In the summer of 1982 Penny Clark helped her son Joel out pack his little red wagon with paper bags of her “famous” pancake mix. Joel, then eight, went through the neighborhood selling the mixes from door to door and quickly sold out. While the mixes were a hit, the family owned baking company wasn’t officially started until 1995 under the moniker Kodiak Cakes — and in 1997 Joel Clark took over as CEO from his brother Jon.
Over twenty years later, Kodiak is sold nationwide in retailers including Target, Safeway, Albertsons, HEB, Publix, and Costco. The brand produces pancake mixes, other baking mixes, single-serve microwaveable muffin mixes, granolas, syrups and more.
Now, on the heels of over four years of 100 percent sales growth every year, Kodiak has accepted what is the company’s first official investment from Sunrise Strategic Partners.

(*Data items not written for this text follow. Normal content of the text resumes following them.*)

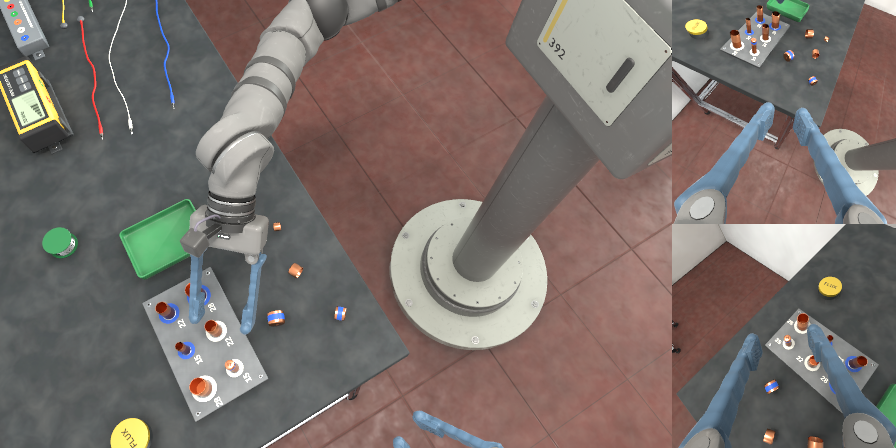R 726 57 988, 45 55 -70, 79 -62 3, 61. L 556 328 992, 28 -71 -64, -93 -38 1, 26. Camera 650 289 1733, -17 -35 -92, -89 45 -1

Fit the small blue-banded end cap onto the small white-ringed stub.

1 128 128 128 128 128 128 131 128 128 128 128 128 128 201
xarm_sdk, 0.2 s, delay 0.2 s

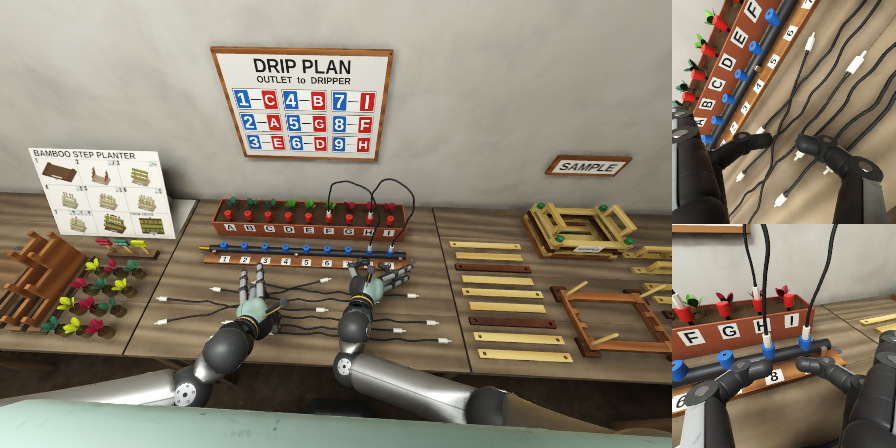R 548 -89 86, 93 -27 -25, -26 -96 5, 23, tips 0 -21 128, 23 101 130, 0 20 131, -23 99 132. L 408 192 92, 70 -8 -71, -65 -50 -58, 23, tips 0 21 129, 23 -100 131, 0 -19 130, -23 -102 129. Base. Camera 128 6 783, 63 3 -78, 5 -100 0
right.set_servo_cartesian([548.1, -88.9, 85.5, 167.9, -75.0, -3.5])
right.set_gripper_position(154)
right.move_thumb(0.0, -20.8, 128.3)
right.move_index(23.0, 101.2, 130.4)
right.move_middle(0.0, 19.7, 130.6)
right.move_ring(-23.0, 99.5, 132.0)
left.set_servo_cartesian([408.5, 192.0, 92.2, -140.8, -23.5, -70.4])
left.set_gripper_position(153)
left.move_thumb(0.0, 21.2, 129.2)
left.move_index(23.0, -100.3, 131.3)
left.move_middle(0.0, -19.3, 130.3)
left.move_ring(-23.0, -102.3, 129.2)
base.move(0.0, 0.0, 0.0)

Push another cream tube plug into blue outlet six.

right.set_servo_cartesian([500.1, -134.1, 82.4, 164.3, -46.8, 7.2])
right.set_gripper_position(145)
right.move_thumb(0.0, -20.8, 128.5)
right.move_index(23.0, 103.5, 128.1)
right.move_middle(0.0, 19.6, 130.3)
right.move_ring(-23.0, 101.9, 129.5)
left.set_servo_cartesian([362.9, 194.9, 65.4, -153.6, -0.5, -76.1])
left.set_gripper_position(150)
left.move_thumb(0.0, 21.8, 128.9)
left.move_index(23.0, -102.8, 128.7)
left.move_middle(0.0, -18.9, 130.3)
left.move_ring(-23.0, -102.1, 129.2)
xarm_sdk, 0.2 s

While exact details of the minority investment were not disclosed, Sunrise, which is run by Steve Hughes — the founder and former Chairman and CEO of Boulder Brands, typically targets businesses with 10-20 million dollars of run rate revenue. The funds will go towards marketing as well as scaling the team – the company is actively seeking a VP of Operations and VP of Sales.
Clark says that Kodiak “kept putting [investment] off” but is happy that they waited for the right investor. “We felt that Sunrise came with a really unique value add,” Clark noted “They have deep operator experience and so much industry experience with Steve Hughes.”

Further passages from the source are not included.